As a proud graduate of Teachers College Columbia University, I’m surprised and outraged by the recent hate crime on campus. As the media have been reporting, someone placed a noose on the office door of an African American faculty member. CNN has been covering the story all day, and local New York City media, including the Columbia Spectator, covered the student protest held in response to the incident.
As a graduate, I feel confident that the school community will rally in support of the targeted professor. However, I recall incidents of racial bias at Columbia as far back as the 1980s, when I was an undergraduate at Sarah Lawrence College, and we members of Harambe, the SLC Black students organization, traveled to Columbia to protest on-campus bias and express our solidarity with other students of color.
It’s always disheartening when these incidents occur, but especially when they happen on college campuses, as was the case at the University of Maryland several weeks ago (see my earlier blog). In a free and open society, undergraduate and graduate students, especially, should engage in public discourse. We must claim a culture of open expression here in the US if we want these hateful expressions of suppressed anger to cease. That means, we have to allow the issue or idea that makes our blood boil to be openly discussed – and challenged. As difficult as it may be sometimes, free and open discourse is the only way to sustain a civil society. It is, in fact, our duty, as citizens in a participatory democracy, to encourage open debate.
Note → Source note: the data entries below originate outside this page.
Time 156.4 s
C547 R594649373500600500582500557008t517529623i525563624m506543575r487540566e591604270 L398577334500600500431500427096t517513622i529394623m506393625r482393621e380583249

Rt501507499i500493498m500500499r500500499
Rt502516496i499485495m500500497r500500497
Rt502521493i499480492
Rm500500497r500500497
This focus on free and open discourse might seem like a digression from the primary issue at hand – the expression of hate, specifically racism against African Americans – that continues to plague this country. (400 years? As I asked in my first Jena 6 blog, what time is it?)
I believe, however, that American free speech requires a basic level of training. Folk need to be schooled in appropriate forms of expression, like a rally or teach-in or blog entry, and to know their history enough to distinguish these acts of free speech from criminal acts of bias, like hanging a noose.